Business Overview

This rapidly growing agriculture and heavy equipment sales business provides sales of new and high-quality, used equipment for the agricultural, construction, industrial, trucking, and gas & oil industries worldwide. Approximately 95% of the revenue from this business is derived from internet sales stemming from cutting-edge technology, target marketing, modern advertising techniques, and online auctions. The business also maintains a strategically-located Midwest headquarters from which new and used equipment is displayed and sold, and the e-commerce business is managed.


  • Asking Price: $1,750,000
  • Cash Flow: $368,554
  • Gross Revenue: $4,131,788
  • EBITDA: $341,914
  • FF&E: $114,000
  • Inventory: $589,234
  • Inventory Included: N/A
  • Established: 2016

Detailed Information

  • Property Owned or Leased:Own
  • Property Included:Yes
  • Building Square Footage:N/A
  • Lot Size:N/A
  • Total Number of Employees:8
  • Furniture, Fixtures and Equipment:N/A
About The Facility:

The real estate includes nearly two acres of prominent commercial property on one of the highest traveled highways in the county. Included is a new facility with a shop, customer reception area, offices, conference room, and storage. The property is monitored with a security camera system.

Is Support & Training Included:

As required.

Purpose For Selling:

Focus on other business interests.

Pros and Cons:

This business is turn-key and modern, with an e-commerce website and an established following. It is in a great location, has excellent facilities, and well-trained employees.

Opportunities and Growth:

This business continues to grow with a nearly vertical sales trajectory since inception. It is poised for massive expansion with a new owner. The addition of more salespeople and support staff would generate increased revenue. The business could also further benefit from an expanded digital marketing plan and even stronger social media presence.

Additional Info

The venture was established in 2016, making the business 6 years old.
The deal doesn't include inventory valued at $589,234*, which ins't included in the suggested price.

The company has 8 employees and is situated in a building with estimated square footage of N/A sq ft.

Why is the Current Owner Selling The Business?

There are all kinds of reasons people decide to sell companies.

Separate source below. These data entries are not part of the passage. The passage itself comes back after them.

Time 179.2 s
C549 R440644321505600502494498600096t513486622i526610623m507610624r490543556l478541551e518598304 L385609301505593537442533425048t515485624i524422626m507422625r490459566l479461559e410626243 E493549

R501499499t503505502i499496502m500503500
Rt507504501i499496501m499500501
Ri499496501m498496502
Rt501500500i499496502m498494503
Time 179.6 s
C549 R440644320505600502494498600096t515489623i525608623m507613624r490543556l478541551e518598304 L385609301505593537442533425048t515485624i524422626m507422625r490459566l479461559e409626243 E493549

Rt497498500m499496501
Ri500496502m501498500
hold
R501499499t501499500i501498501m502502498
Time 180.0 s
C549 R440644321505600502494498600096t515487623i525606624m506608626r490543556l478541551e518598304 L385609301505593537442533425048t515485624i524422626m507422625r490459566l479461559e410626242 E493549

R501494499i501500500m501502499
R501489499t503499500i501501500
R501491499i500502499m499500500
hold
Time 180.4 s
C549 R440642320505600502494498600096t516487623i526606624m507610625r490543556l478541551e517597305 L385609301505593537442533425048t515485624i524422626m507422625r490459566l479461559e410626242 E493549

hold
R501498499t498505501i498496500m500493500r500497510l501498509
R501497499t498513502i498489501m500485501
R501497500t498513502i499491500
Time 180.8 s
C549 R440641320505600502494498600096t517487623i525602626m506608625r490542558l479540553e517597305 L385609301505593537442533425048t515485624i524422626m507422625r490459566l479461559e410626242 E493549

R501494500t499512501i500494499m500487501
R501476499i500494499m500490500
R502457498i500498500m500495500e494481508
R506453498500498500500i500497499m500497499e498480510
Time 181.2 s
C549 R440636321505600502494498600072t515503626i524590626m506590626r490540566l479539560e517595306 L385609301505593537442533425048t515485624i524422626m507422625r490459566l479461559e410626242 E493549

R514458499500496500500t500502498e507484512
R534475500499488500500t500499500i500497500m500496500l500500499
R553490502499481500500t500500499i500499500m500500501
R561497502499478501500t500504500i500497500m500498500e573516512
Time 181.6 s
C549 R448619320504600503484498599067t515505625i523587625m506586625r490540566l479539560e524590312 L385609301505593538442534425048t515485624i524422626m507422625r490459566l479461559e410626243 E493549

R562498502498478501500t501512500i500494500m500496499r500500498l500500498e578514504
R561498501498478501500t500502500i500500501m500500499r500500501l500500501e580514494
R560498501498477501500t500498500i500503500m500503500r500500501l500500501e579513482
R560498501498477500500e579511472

Nevertheless, the genuine reason vs the one they say to you might be 2 absolutely different things. As an example, they might claim "I have a lot of various responsibilities" or "I am retiring". For lots of sellers, these factors stand. However, for some, these might just be excuses to try to conceal the reality of changing demographics, increased competitors, recent reduction in revenues, or a variety of various other reasons. This is why it is very crucial that you not rely absolutely on a vendor's word, however rather, utilize the seller's answer combined with your overall due diligence. This will paint a more realistic picture of the business's existing circumstance.

Existing Debts and Future Obligations

If the current company is in debt, which many companies are, then you will certainly have reason to consider this when valuating/preparing your deal. Lots of businesses finance loans so as to cover points such as inventory, payroll, accounts payable, so on and so forth. Remember that in some cases this can indicate that profit margins are too small. Lots of organisations fall under a revolving door of taking on debt as a way to pay back various other loans. In addition to debts, there may also be future commitments to think about. There may be an outstanding lease on equipment or the building where the business resides. The business might have existing contracts with vendors that should be met or might cause charges if canceled early.

Understanding the Customer Base, Competition and Area Demographics

How do companies in the location draw in new consumers? Often times, businesses have repeat consumers, which form the core of their day-to-day earnings. Particular elements such as brand-new competitors sprouting up around the location, roadway building, and employee turnover can affect repeat consumers and negatively affect future incomes. One important thing to consider is the area of the business. Is it in an extremely trafficked shopping mall, or is it concealed from the highway? Clearly, the more people that see the business on a regular basis, the higher the chance to construct a returning consumer base. A last thought is the basic area demographics. Is the business placed in a largely inhabited city, or is it located on the outside border of town? Just how might the neighborhood average home income influence future revenue prospects?